Northern Rhodesian politician

Sir Thomas Spurgeon Page CBE (19 October 1879 – 10 February 1958) was a Northern Rhodesian politician who was a member of the Legislative Council and its first Speaker.

==Biography==
Page was born in Newington in Surrey to Thomas and Louisa Page; the family initially lived in Croydon, before moving to Sutton. One of six children, he was the only boy, and attended the City of London School. After leaving school at 15, he worked at his father's solicitors offices, before joining a firm that imported German goods as a clerk. After volunteering for a Baptist church in Sutton, he moved to Nyasaland as a missionary in 1899. He was initially based in Cholo, where he was given the nickname 'Chintali' ("the long one") on account of his height. During his time in Nyasaland he learnt to speak Chewa. Page moved back to England in 1901 after suffering from malaria, but returned to Africa, relocating to Fort Jameson in Northern Rhodesia in 1907 to join his sister Grace and her husband farming cotton and tobacco.

Page married Elsie Harris in Salisbury in Southern Rhodesia on 4 June 1910, having met her in Long Sutton in 1902. The following year the couple created their own farm on virgin land, which was named Kapundi. They went on to have two daughters, born in 1911 and 1913. During World War I he was away from Northern Rhodesia for three years, initially serving with the Nyasaland Volunteer Reserve and stationed near Fort Johnston, before joining the Nyasaland Field Force, in which he became a captain. After the war he was offered a job managing a tobacco farm named Msekera, eight miles from Fort Jameson. In the mid-1920s he began managing a tobacco packing business, where he worked until starting a lorry transport business in 1932, moving goods between Northern Rhodesia and Salisbury. His wife died in February 1935.

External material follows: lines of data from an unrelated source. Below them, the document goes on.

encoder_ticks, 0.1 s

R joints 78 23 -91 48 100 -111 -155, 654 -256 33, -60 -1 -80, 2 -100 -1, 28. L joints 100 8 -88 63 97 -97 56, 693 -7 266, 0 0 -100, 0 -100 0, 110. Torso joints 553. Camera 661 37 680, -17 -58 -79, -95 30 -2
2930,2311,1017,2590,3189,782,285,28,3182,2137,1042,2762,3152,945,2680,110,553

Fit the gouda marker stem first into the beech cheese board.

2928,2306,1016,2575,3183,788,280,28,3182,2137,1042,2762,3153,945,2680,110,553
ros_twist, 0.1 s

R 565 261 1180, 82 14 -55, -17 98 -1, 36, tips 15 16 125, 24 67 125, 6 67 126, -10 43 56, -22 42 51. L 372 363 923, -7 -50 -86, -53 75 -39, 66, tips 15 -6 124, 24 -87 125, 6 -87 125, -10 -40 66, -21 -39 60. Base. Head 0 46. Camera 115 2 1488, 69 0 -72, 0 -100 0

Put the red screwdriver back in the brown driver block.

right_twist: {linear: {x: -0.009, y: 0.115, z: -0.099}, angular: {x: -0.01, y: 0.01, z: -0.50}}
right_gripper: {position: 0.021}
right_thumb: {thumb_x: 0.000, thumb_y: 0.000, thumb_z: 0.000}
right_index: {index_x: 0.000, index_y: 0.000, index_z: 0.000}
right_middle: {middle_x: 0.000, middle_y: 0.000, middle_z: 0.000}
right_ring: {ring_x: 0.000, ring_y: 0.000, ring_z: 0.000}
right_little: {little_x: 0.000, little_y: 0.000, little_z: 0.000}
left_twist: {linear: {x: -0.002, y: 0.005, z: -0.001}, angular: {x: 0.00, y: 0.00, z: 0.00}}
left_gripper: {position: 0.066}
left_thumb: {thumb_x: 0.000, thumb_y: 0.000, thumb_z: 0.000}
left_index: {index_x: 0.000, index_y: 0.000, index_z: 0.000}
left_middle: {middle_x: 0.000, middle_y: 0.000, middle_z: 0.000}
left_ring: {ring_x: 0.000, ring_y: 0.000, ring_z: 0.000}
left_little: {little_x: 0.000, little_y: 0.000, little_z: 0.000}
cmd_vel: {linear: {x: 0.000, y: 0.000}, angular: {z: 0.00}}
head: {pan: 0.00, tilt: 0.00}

In the September 1935 general elections Page contested the Eastern seat, but was defeated by John Bruce. He ran again in the 1938 elections, this time winning the seat and becoming a member of the Legislative Council. In 1939 he bought a cottage on the outskirts of Fort Jameson and became the secretary of the Eastern Tobacco Board and the Farmers' Association, as well as doing bookkeeping. In the 1941 general elections he contested the new seat of North-Eastern and was re-elected unopposed. The following year saw Page appointed Price Controller and Fuel Controller for Northern Rhodesia, holding the former post until 1948 and the latter until 1945. The new jobs required him to move to Lusaka. He remarried in March 1943, taking Edith Mortlock as his wife. He was re-elected to the Legislative Council again in the 1944 elections, defeating Grant Robertson.

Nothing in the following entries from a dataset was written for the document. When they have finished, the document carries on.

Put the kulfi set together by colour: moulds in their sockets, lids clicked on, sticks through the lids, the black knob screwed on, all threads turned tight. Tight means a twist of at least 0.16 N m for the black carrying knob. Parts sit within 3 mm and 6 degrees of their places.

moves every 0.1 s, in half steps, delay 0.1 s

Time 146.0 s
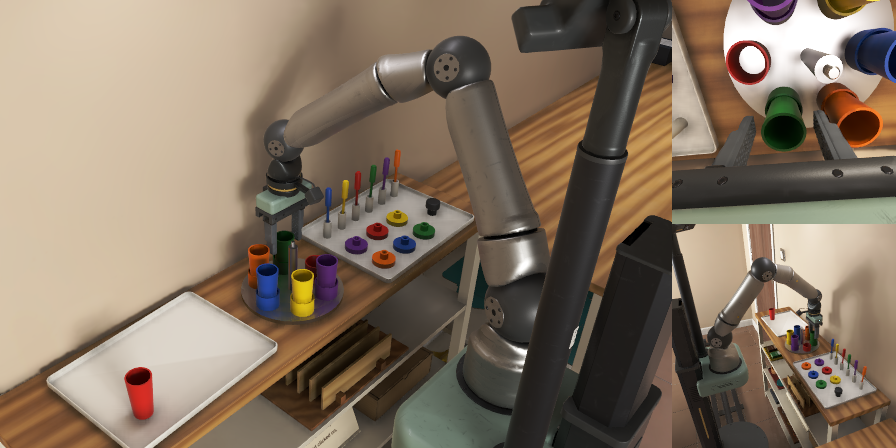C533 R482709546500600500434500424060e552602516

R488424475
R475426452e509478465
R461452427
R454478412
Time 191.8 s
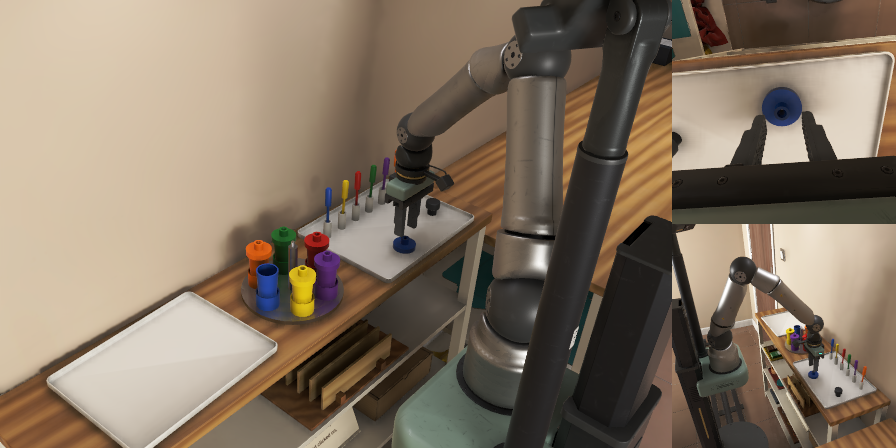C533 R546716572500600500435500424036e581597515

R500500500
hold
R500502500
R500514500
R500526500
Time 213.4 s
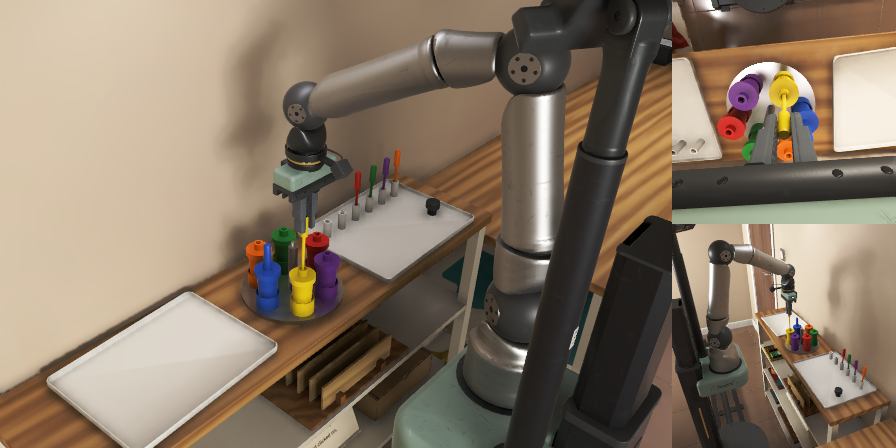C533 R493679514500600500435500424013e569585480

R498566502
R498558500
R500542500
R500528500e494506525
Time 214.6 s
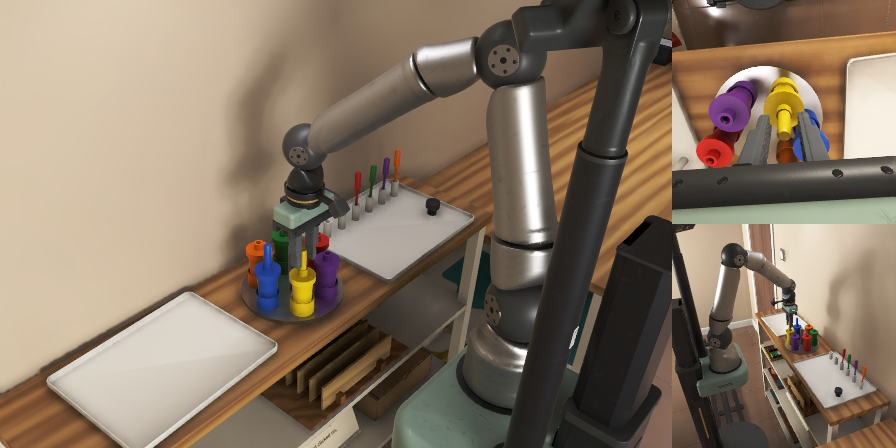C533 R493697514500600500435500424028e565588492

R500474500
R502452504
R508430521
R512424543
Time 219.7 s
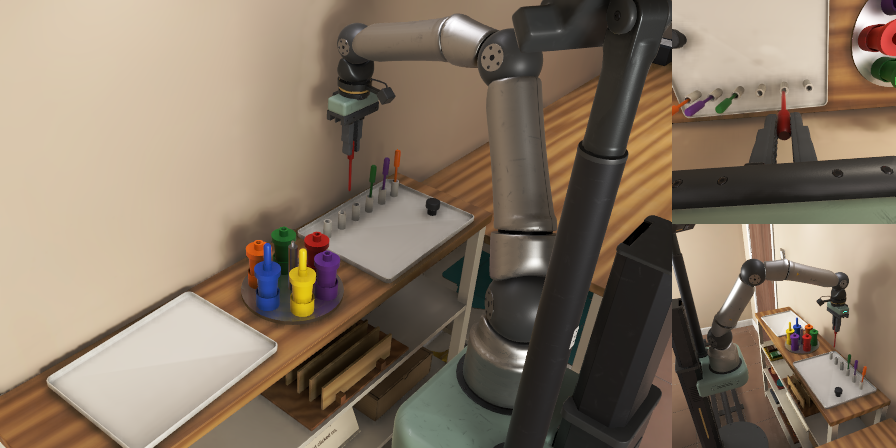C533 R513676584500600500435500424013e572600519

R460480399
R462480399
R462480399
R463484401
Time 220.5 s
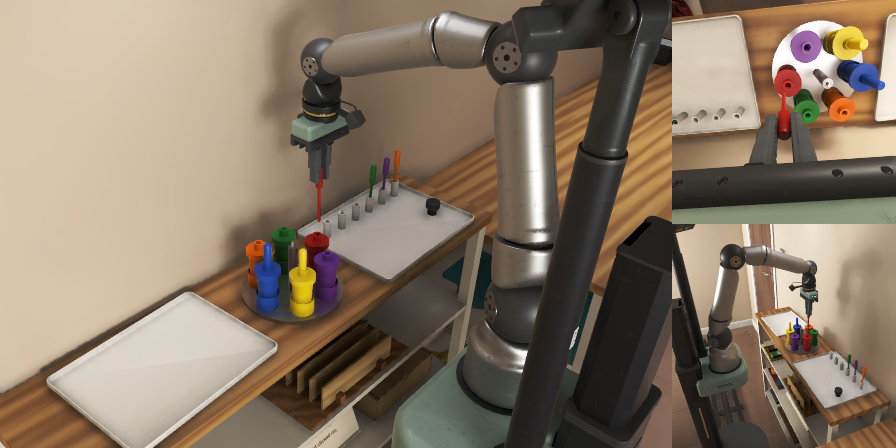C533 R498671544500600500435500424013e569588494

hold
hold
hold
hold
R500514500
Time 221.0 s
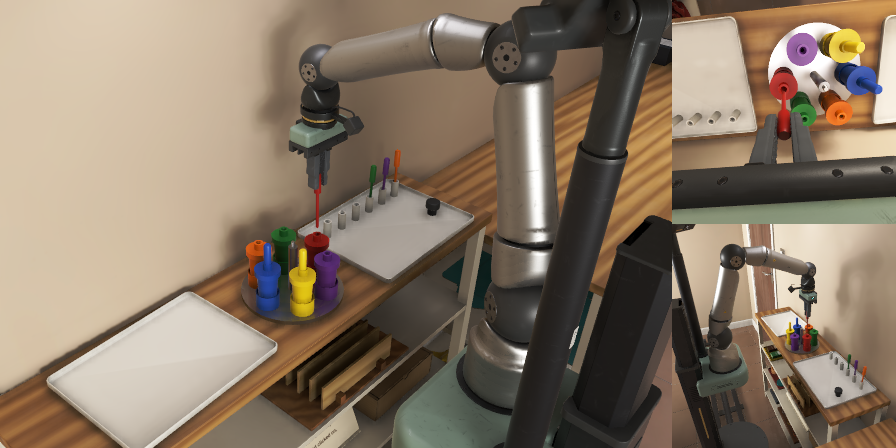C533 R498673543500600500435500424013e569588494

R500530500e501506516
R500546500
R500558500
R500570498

Page did not stand in the August 1948 elections, but on 10 November he was appointed the first Speaker of the Legislative Council, replacing the Governor who had previously presided over the legislature. Having already been appointed a CBE in 1947, in 1956 he was knighted in the Birthday Honours for public service. He retired as Speaker in October that year.

He died on 10 February 1958 in Lusaka and was buried in the city three days later.